The series has a clever premise, with built-in suspense: Two Israeli POWs return home after 17 years in captivity, bringing the remains of a third soldier. As they work to integrate themselves back into their families and society, a military psychiatrist begins to suspect they are hiding something and launches an investigation.
Mike Hale of The New York Times, who compiled the list, wrote: “The show that inspired Homeland turned out to be something quite different: tense but in a quiet, leisurely, realistic style; a taut and intelligent political thriller that was above all a melancholy, at times heartbreaking character study of soldiers and families damaged by war.”
Explaining the selection criteria, Hale wrote: “The requirements for my list: scripted series produced outside the United States (though some were American-financed), which were commercially available to American audiences, and which premiered in 2010 or later.
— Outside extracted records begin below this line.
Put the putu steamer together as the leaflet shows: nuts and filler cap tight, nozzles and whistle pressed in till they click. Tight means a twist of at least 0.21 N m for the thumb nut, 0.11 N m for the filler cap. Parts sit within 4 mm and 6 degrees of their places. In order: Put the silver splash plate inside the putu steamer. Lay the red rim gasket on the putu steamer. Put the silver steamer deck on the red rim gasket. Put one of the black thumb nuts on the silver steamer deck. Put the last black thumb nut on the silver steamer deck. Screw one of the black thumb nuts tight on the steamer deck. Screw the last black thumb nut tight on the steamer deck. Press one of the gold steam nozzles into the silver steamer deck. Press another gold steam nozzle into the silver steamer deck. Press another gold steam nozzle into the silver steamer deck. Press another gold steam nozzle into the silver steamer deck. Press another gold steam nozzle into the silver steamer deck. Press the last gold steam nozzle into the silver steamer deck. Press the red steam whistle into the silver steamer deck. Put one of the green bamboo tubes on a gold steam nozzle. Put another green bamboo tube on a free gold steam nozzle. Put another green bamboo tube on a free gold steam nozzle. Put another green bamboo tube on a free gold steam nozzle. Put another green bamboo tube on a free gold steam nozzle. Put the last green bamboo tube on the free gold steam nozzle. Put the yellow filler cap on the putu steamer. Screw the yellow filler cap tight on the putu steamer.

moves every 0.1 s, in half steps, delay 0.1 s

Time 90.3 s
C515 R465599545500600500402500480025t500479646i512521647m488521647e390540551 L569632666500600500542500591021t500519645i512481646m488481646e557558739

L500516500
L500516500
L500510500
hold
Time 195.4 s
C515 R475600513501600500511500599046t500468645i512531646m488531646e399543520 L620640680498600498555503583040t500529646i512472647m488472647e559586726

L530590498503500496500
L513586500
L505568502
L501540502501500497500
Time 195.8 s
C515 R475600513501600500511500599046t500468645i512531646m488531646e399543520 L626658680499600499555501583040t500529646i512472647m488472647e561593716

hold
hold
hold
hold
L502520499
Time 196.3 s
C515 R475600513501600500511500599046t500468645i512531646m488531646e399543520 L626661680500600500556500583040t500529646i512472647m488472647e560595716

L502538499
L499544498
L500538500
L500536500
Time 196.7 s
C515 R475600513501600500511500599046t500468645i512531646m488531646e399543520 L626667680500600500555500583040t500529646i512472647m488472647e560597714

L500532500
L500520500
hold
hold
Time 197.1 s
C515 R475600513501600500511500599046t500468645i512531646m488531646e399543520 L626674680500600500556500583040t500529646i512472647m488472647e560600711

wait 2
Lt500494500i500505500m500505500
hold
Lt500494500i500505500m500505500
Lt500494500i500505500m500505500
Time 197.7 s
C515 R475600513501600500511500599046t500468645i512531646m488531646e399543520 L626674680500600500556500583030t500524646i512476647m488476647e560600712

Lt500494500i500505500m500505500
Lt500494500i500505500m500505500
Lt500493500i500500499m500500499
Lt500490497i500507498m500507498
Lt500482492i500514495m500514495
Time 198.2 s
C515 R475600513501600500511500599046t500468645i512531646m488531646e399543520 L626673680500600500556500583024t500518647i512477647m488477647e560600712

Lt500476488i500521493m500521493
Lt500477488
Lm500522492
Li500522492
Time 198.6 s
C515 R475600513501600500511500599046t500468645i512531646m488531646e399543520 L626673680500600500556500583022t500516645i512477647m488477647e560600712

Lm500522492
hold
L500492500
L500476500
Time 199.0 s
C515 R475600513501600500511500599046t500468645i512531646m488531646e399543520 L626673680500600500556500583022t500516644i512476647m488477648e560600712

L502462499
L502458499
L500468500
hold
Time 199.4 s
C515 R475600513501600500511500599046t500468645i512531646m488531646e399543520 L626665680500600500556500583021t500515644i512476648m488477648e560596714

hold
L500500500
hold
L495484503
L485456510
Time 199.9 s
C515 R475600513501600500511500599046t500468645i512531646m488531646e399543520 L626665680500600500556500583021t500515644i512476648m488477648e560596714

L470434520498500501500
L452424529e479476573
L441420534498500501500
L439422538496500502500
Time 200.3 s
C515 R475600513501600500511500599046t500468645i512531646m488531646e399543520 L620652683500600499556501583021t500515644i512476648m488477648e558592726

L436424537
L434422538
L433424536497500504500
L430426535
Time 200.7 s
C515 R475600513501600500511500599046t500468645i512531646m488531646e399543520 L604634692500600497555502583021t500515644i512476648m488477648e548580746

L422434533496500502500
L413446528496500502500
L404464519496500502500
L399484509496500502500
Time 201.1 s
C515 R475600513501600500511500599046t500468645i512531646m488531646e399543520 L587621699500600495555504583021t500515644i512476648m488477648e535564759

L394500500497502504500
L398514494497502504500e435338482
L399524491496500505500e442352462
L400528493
I cheated on the dates for one show, the 2009 Prisoners of War, which didn’t appear in America until 2012 and was just too good to leave out.”
Prisoners of War debuted in Israel in 2009 and its second season was broadcast here 2012. Following the success of Homeland, it became available in the US on streaming platforms, such as Hulu. It is currently available in Israel on Netflix.
The series, which won six awards of the Israeli television academy, was created by Gideon Raff. Raff has gone on to make The Spy, a series about Eli Cohen, the Mossad agent in Damascus, and the movie The Red Sea Diving Resort, the story of Israeli agents rescuing Ethiopian Jews by pretending to run a resort in Sudan, both of which are now on Netflix.
Fauda, the hit series about an Israeli counterterrorism unit and its Palestinian adversaries, was named in eighth place on the New York Times list. The third season of the show will begin showing on the Israeli cable network, YES, on December 26 and will stream on Netflix in 2020.
Two Israeli series received honorable mentions on the list: Our Boys, the HBO/Keshet series that generated controversy last summer over the fact that it concentrated on an Arab terrorist victim rather than Jewish victims and inspired Prime Minister Benjamin Netanyahu to call for a boycott of Keshet; and Shtisel, a series from YES about a young ultra-Orthodox man who wants to be an artist rather than a Torah scholar.
Among the other series that made the list that have been popular in Israel were The Crown at number six from Britain, The Bridge from Denmark and Sweden at number 14, and Money Heist from Spain at number 21.